News Analysis
United Auto Workers President Ron Gettelfinger says the union is not entering the upcoming contract talks with Detroit automakers with givebacks in mind. “We’re not going into negotiations in a concessionary mode, I’ll tell you that,” Gettelfinger said July 11 after speaking at the NAACP national convention in Detroit.
The Big Three automakers (GM, Ford and Chrysler), not waiting for official talks to begin on July 20, have already started to negotiate in the press. They claim they have to trim their labor costs by 30 percent because of competition from the Japanese, primarily Toyota.
Wall Street analysts say “the Street” wants to see a landmark deal to offload $70 billion in retiree health care liabilities to the union. Second, they want a two-tier wage structure that will pay new hires a fraction of what current workers make and offer them fewer benefits. Third, they want to eliminate the union-backed “job bank,” which they see as a “pay for no work” scheme.
Wall Street kingpins are so excited about their wish list that they are operating as if the workers and their union will have little or nothing to say about it. They hope that concessions made by the UAW in their recent contract with Delphi, the auto parts maker, will carry over to the Big Three.
Wall Street trading results show the effect. Shares in former Delphi parent GM are up 23 percent since June 1 to $37.54, and Fitch Ratings this week removed GM from its “negative watch.” Ford shares surged more than 15 percent to $9.64 by July 2.
Many people question industry statements about how much in distress the Big Three find themselves.
Only July 16, Ford announced plans to spend $1.37 billion developing a former Daewoo car factory in Romania into a major facility for its vehicle and engine production requirements.
A week earlier, Ford announced that it will spend $100 million to expand capacity at its factory in St. Petersburg, Russia, where it plans to increase production from 72,000 to 125,000 vehicles by 2009.
Doing well on Wall Street, GM seems to be on a mission to grab money wherever and however it can. The European Commission has launched an investigation into $17 million in aid given to Vauxhall, a GM subsidiary, by the British government. The money was supposed to be used by GM to train workers to keep a plant near Liverpool viable.
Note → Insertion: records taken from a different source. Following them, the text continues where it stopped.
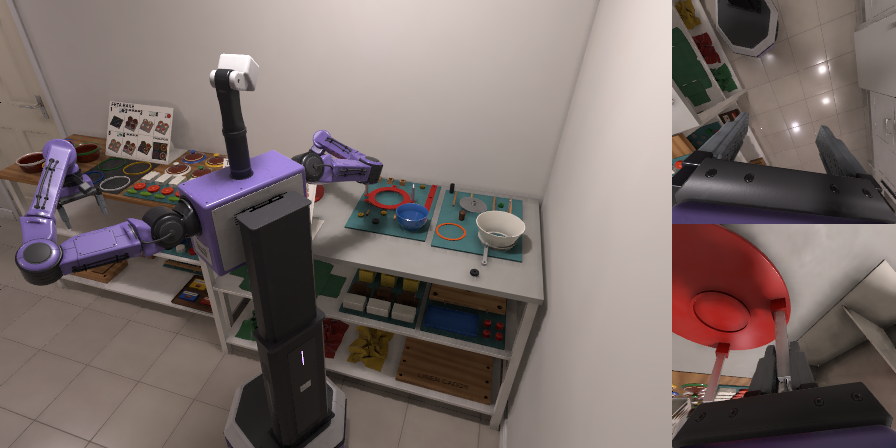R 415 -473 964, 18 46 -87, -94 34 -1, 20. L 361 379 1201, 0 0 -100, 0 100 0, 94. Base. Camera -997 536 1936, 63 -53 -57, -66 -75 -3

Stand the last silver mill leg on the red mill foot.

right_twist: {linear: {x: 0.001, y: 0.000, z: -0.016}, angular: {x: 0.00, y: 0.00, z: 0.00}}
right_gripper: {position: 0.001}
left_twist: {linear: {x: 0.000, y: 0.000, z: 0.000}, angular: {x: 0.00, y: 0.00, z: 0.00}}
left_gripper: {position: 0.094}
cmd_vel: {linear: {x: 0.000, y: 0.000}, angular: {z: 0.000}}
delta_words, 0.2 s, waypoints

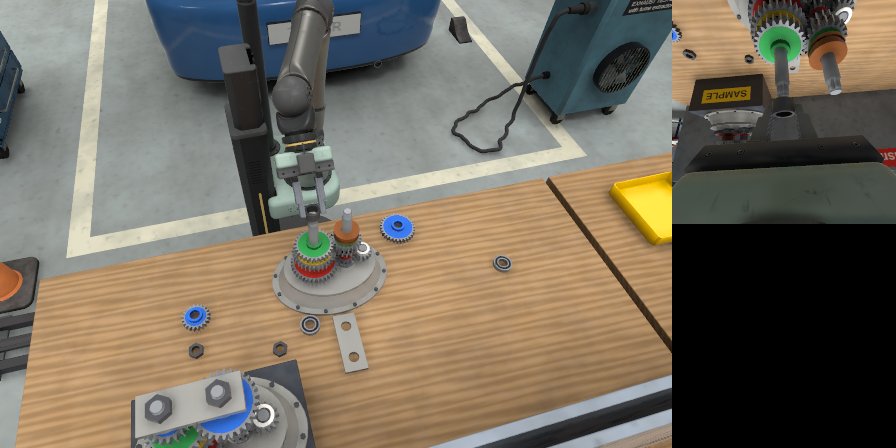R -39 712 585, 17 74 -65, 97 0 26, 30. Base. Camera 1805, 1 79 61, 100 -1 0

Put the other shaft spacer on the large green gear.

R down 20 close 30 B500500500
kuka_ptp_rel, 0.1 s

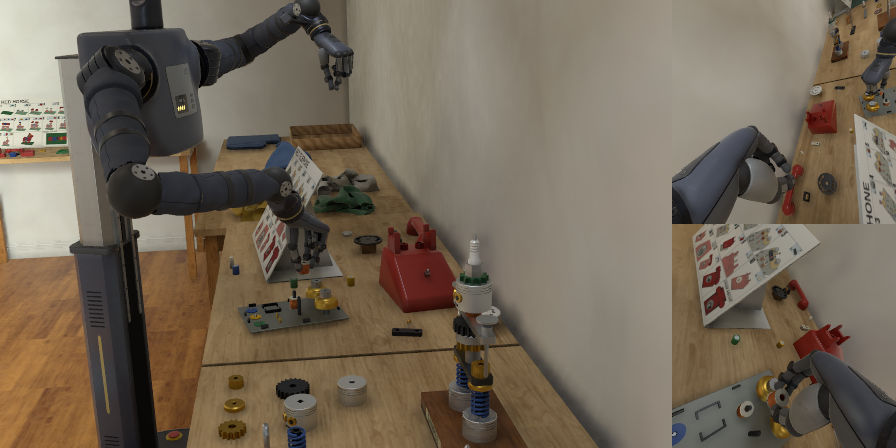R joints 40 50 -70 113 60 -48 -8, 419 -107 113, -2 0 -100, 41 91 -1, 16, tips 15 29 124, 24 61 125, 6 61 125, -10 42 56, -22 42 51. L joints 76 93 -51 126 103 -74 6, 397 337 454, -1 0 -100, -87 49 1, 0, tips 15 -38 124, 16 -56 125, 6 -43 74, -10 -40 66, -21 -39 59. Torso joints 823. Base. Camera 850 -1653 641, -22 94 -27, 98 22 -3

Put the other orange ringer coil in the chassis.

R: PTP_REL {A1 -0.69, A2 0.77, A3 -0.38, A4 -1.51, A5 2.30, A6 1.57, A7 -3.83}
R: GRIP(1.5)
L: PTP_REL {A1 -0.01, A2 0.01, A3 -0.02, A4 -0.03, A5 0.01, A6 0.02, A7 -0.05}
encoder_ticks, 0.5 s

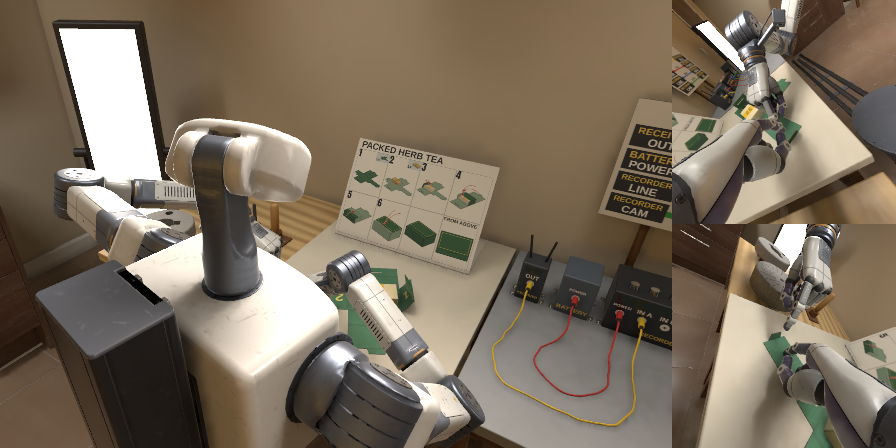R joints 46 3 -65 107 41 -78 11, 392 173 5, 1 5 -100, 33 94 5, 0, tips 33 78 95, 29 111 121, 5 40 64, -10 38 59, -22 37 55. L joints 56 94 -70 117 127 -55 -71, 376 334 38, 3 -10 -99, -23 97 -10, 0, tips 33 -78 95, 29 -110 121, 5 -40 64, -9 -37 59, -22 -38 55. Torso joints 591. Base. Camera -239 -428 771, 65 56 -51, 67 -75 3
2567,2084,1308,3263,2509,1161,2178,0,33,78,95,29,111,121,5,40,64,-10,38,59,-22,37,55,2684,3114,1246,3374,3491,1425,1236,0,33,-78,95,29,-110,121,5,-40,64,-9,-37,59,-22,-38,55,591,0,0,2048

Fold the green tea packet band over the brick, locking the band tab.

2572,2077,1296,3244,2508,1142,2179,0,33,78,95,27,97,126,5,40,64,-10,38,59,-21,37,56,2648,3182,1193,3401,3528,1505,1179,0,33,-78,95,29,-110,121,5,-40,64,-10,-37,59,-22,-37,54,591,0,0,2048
However, GM had apparently already begun the training and was in no need of a financial incentive to do so. Neelie Kroes, the European Union’s competition commissioner, said “public funds are not supposed to provide windfall profits to companies.”
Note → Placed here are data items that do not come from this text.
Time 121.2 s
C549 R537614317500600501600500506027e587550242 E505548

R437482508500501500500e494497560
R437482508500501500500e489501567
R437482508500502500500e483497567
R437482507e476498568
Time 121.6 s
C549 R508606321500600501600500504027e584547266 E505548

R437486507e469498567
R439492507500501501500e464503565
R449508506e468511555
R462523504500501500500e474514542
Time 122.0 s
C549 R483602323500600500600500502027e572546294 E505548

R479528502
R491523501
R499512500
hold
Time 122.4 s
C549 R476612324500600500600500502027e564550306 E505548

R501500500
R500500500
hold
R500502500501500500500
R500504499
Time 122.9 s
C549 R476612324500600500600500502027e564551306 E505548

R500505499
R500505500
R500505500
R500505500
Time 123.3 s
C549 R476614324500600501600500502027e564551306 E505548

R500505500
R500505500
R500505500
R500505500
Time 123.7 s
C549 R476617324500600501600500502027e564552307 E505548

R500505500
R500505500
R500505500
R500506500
U.S. automakers, of course, have a history of doing almost anything and everything to make profits. Observers note that the bankrupt Delphi auto parts manufacturer was a spin-off from GM, which dumped a less profitable part of its business to wring concessions from its workers. GM is now using the concessions won at Delphi to pressure for similar takebacks in the rest of the industry.
Chrysler put a two-tier wage system into effect in its assembly plant in Belvidere, Ill., where equal work for unequal pay is now the rule. Workers who make $18 an hour work alongside others who make $40 an hour, plus benefits. The company argued that the two-tier wage system at Belvidere makes the plant viable and that the unique arrangement between Chrysler and the United Auto Workers paved the way for a third shift.
But the system has caused demoralization and arguments on the plant floor, and has generated a federal lawsuit by the “enhanced temporary workers,” as the lower-tier workers are called. The Belvidere situation gives a good picture of what life will be like for U.S. autoworkers if the companies have their way in the upcoming negotiations.
Although Belvidere is the only auto assembly plant where this has happened, two-tier systems are already in place at several parts suppliers, including Delphi.
The UAW and autoworkers say the companies, worth many billions, cannot expect the workers to make more sacrifices.
Because autoworker pay and benefits help set the standard for all workers, the labor movement sees this battle as crucial. A resolution recently adopted by a United Steelworkers sub-district in the Chicago area reads in part, “‘If only we had stopped them at PATCO’ is a cry heard too often,” referring to President Reagan’s attack on the air traffic controllers in 1981. “Let’s not have to say, ‘If only we had stopped the attack on the autoworkers in 2007.’ We support the UAW and the autoworkers. Their fight is our fight.”